While the WHO has been designated as the world’s premier public health agency, its ability to ‘govern’ or even steer global health policies is greatly limited by two major constraints. The first is a low level of committed financing from member countries, making it dependent on a few high-income countries (HICs) and private foundations. The second is the emergence of other influential actors in global health, such as multilateral development banks (MDBs), other multilateral UN organisations and large private foundations. Each of these actors is influenced by the priorities of HICs, making global health policy development a skewed process. 

The dominance of HICs in shaping health policies and programmes has long been a historical feature as ‘global health’ evolved through several stages in the 19th and 20th centuries.

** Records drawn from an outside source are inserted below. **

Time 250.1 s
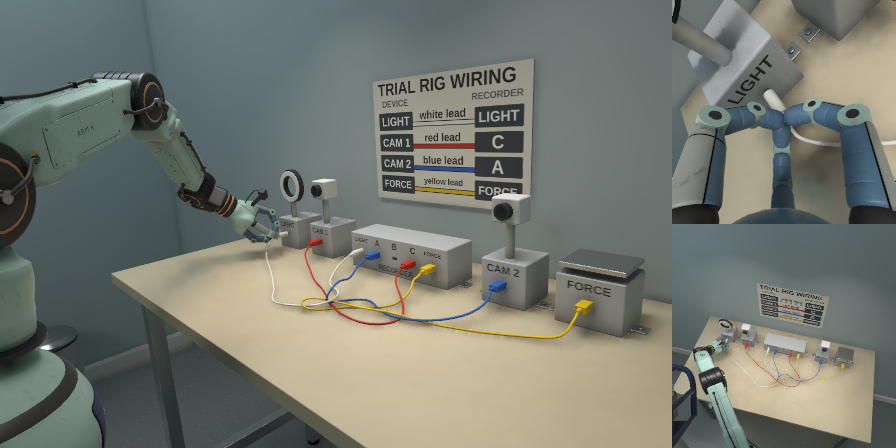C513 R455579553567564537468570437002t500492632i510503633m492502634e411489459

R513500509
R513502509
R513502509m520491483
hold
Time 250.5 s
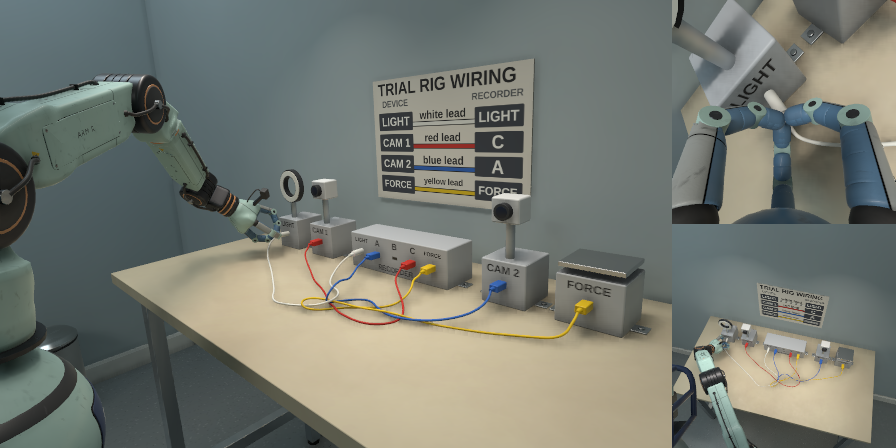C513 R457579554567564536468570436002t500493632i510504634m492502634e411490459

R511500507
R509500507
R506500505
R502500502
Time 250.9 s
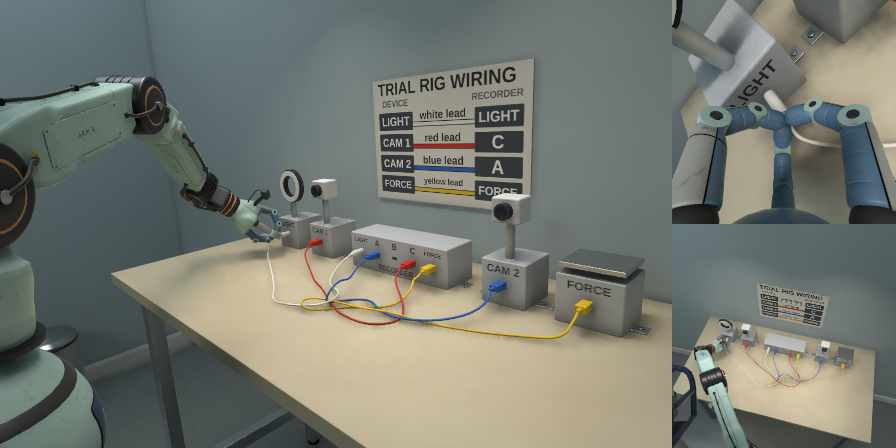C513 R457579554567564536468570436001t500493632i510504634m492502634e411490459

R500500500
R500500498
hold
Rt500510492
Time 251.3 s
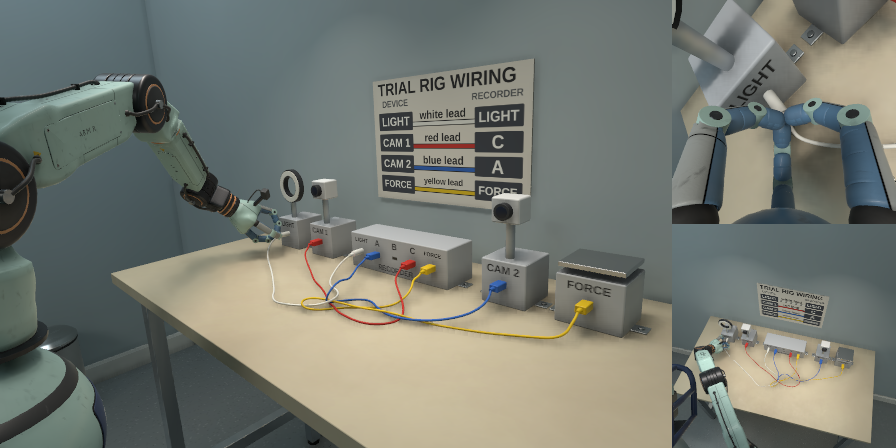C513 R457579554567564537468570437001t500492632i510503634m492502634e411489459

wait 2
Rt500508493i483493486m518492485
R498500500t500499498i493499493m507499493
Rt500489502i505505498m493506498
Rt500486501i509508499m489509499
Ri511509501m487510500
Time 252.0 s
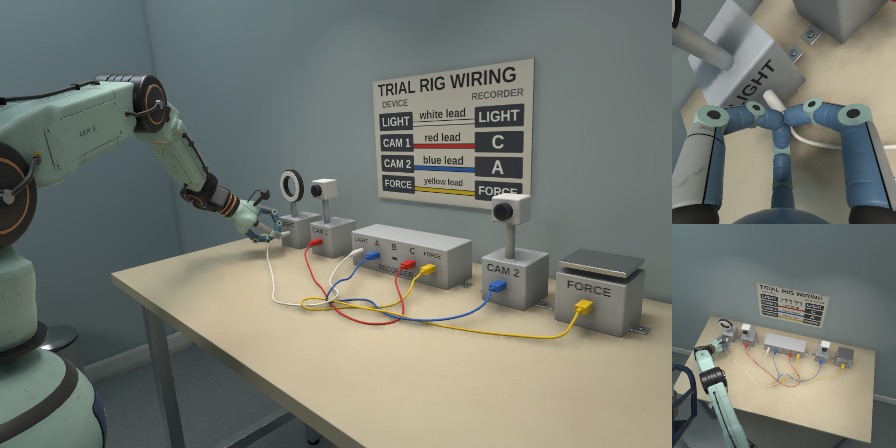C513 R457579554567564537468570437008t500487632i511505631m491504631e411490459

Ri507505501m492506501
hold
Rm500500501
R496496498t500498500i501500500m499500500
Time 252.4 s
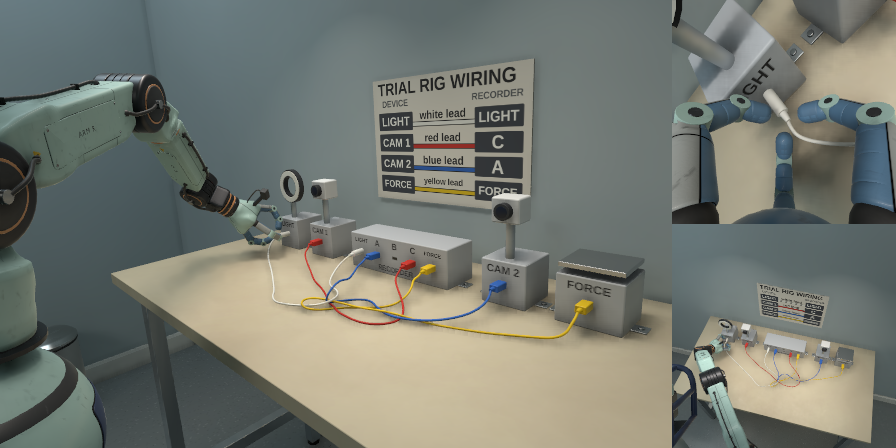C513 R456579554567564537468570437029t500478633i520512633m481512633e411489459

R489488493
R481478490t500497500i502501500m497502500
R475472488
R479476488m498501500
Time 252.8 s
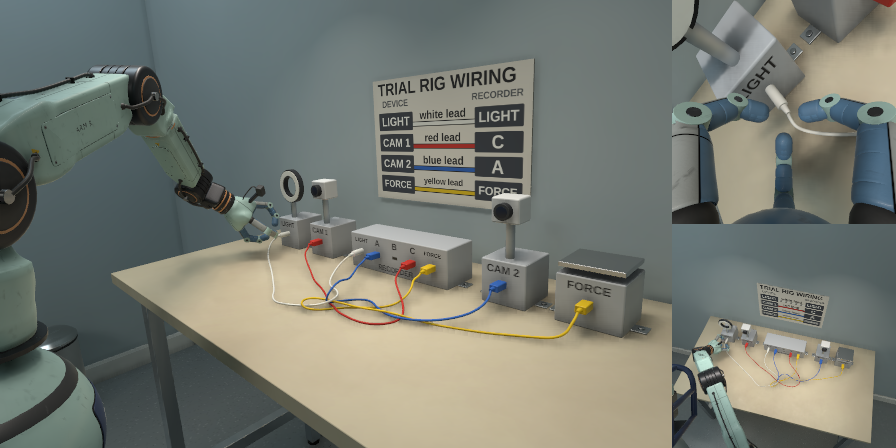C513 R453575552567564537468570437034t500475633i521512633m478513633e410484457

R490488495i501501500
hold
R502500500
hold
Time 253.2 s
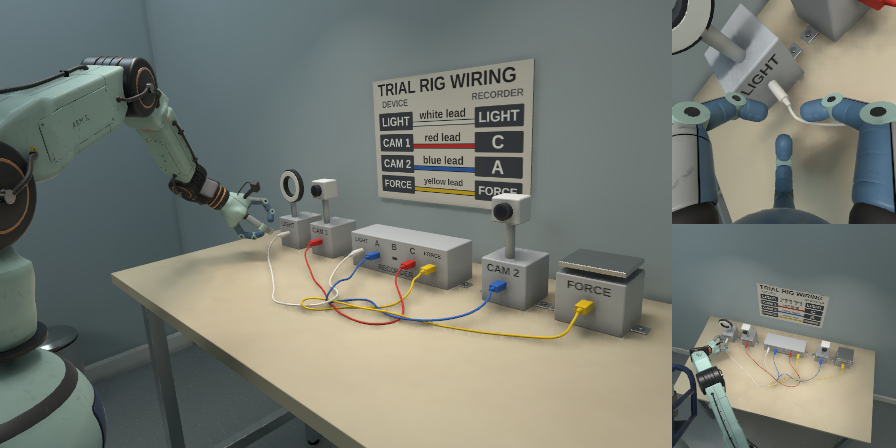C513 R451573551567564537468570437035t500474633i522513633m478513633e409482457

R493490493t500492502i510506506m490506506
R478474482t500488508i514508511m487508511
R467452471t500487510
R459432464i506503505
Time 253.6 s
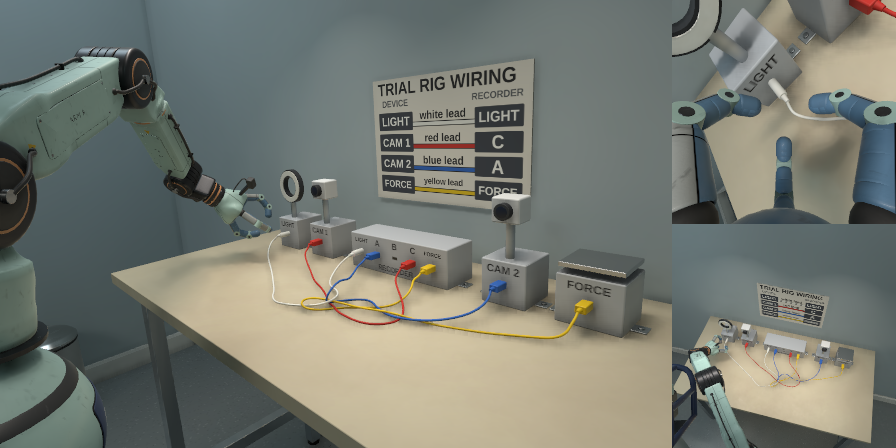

In the era of European colonisation of Asia, Africa and South America, there was concern over infectious diseases that occurred in the ‘natives’. The colonisers were afraid their soldiers, traders and administrators, who collectively represented colonial power and enabled capture, would contract deadly or disfiguring diseases like malaria, smallpox or leprosy. So ‘tropical medicine’ emerged as a priority. While sections of the local populations benefited from these efforts, the principal aim was to protect the colonisers and also labouring natives who created wealth for the colonial power. Research into tropical diseases was encouraged to protect the economic and military interests of the colonial powers.

In the post-colonial era, tropical medicine was transformed into ‘international health’. HICs still engaged with the newly independent countries, but through ‘development aid’ and ‘technical assistance’. European countries were joined by other HICs like the US, Japan, Canada, Australia and New Zealand. The former Soviet Union too provided some support, but the arena of international health was dominated by the western alliance. Aid for health was an instrument of trade policy, to create markets for vaccines, antibiotics and other antimicrobial drugs. Infectious diseases remained priority, though maternal and child health also acquired prominence over time. Population control too became a priority as expanding populations in low- and middle-income countries were viewed as detrimental to economic development and a possible threat to western hegemony.

With the emergence of HIV-AIDS as a major threat in the later decades of the 20th century international health hit the panic button and transformed itself into ‘global health’. New multilateral agencies were created, like UNAIDS. George W Bush launched the President’s Emergency Plan For AIDS Relief (PEPFAR), which provided support to HIV-affected countries, especially in Africa. The Global Fund for AIDS, Tuberculosis and Malaria came into being in 2002 as an initiative of the G8 countries.

The World Bank became increasingly influential in health, setting terms for providing financial assistance to LMICs in the form of soft loans. ‘Health sector reforms’ and ‘restructuring’ became prescriptions to LMICs, as neo-liberal economic policies began to hold sway in HICs who play a major role in determining the priorities of the World Bank and other MDBs. In recent years, these banks have recognised the damage done to the health sector in LMICs through such prescriptions and are becoming more responsive to country priorities.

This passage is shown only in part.